None of the four mechanisms - scheduling, durable execution, capability isolation, and a memory hierarchy - is novel in computer science. That is the point. Their novelty here is in recognizing that an autonomous agent is a process that has outgrown the toy runtime it was born in, and that the abstractions which domesticated concurrency and failure for ordinary software are exactly the ones that will domesticate it. The model is the policy; the substrate is the mechanism; progress comes from getting the separation right. The cost is that we must stop treating “the agent” as the whole system: the agent becomes userland - important, replaceable, and untrusted - running atop a small, boring, fiercely reliable kernel.

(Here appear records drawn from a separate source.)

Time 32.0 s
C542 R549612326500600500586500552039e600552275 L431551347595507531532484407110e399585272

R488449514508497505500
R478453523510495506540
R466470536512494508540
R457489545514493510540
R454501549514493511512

The next essay takes one of these subsystems, the memory manager, and argues that the context window is best understood as the top of a managed hierarchy - context as compute - with everything that implies about eviction, prefetch, and the price of attention.

Footnotes

  1. The “OS” framing is deliberate over “runtime.” A runtime executes; a kernel arbitrates. The defining feature we need is arbitration of contended resources under an adversarial-by-default policy.
  2. When tasks are preemptable and durations are unknown but learnable, the problem becomes a multi-armed bandit over tasks, whose optimal policy is the Gittins index. The substrate is the natural home for such bookkeeping.

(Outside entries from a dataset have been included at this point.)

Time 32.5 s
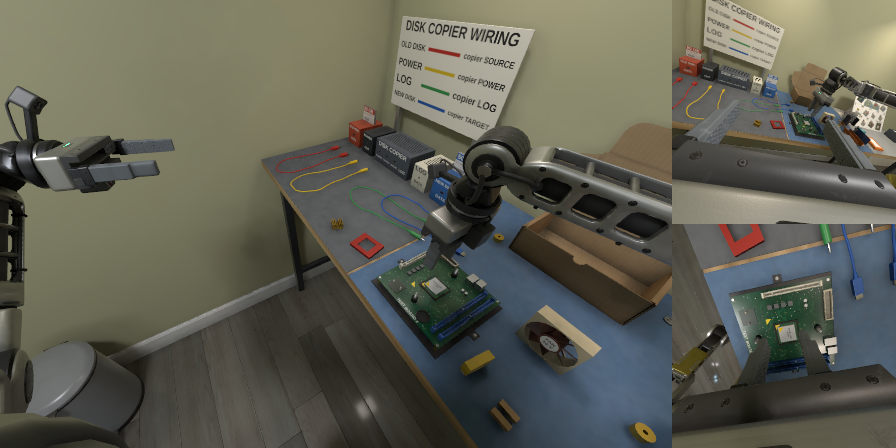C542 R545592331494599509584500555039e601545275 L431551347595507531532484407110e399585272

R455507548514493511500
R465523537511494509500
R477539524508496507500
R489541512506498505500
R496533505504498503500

  3. Workflow engines such as Temporal popularized “durable execution” for microservices: deterministic replay over an append-only event log[8]. The agentic variant must additionally treat model nondeterminism as an explicit, logged input.

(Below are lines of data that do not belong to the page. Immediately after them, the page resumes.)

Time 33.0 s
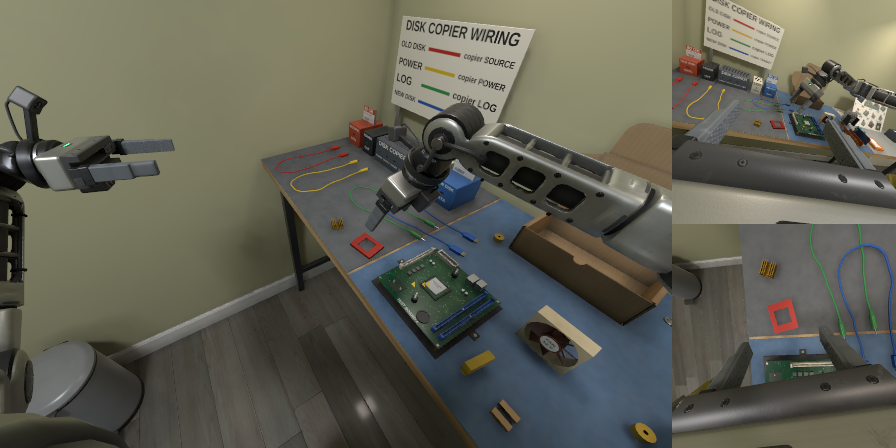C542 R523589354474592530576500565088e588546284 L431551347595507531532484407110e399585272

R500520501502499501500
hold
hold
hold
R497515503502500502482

  4. Ambient authority - rights attached to identity rather than to unforgeable tokens - is the source of confused-deputy bugs. Object-capability systems eliminate the class.

References

  1. E. W. Dijkstra. The structure of the “THE”-multiprogramming system. Communications of the ACM, 11(5), 1968.
  2. J. H. Saltzer and M. D. Schroeder. The protection of information in computer systems. Proceedings of the IEEE, 63(9), 1975.
  3. M. S. Miller. Robust Composition: Towards a Unified Approach to Access Control and Concurrency Control. PhD thesis, Johns Hopkins University, 2006.
  4. D. R. Cox and W. L. Smith. Queues. Methuen, 1961. (Origin of the rule.)
  5. J. C. Gittins. Bandit processes and dynamic allocation indices. Journal of the Royal Statistical Society B, 41(2), 1979.
  6. J. D. C. Little. A proof for the queuing formula L = λW. Operations Research, 9(3), 1961.
  7. J. Dean and L. A. Barroso. The tail at scale. Communications of the ACM, 56(2), 2013.
  8. L. Lamport. Time, clocks, and the ordering of events in a distributed system. Communications of the ACM, 21(7), 1978.
  9. H. Garcia-Molina and K. Salem. Sagas. Proc. ACM SIGMOD, 1987.
  10. S. Yao et al. ReAct: Synergizing reasoning and acting in language models. ICLR, 2023.
  11. N. Shinn et al. Reflexion: Language agents with verbal reinforcement learning. NeurIPS, 2023.